Au total, 34 personnes ont été évacuées. Parmi elles, seulement dix blessés légers mais aucun des impliqués ne sera transporté à l’hôpital par les Pompiers13. Privés d’électricité, les habitants seront relogés par leurs familles respectives et les services municipaux, présents sur les lieux, au centre social de Notre-Dame des Marins. S’agissant du feu en lui-même, qui s’est propagé dans une gaine technique d’alimentation générale du bâtiment, il finit par être éteint assez rapidement grâce « à la réactivité importante, liée à tout feu urbain de ce type, de la part de la chaîne de commandement », précise Hervé Bovo.
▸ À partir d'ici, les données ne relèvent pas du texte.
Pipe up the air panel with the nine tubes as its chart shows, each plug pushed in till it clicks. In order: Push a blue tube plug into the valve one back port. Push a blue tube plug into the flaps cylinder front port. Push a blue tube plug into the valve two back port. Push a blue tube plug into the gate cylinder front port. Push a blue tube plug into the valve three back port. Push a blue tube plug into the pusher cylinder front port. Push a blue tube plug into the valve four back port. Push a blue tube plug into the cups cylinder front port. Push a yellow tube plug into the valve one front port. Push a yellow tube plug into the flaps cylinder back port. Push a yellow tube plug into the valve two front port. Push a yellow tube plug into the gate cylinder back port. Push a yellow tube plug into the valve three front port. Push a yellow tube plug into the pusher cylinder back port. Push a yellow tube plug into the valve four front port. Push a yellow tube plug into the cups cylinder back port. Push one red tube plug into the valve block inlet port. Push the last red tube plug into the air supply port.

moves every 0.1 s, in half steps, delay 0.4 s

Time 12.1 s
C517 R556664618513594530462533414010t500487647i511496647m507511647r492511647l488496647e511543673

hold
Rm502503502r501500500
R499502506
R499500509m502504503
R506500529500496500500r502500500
« La seule difficulté concernant le secteur incendie était liée à la configuration de l’immeuble en lui-même », continue-t-il. « Il a fallu faire des reconnaissances précises pour ne pas passer au travers d’un foyer secondaire. Mais tout s’est très bien déroulé et chacun a su opérer les missions qui lui étaient confiées. », conclut-il sur une intervention qui a mobilisé 35 Pompiers13 armant 13 engins.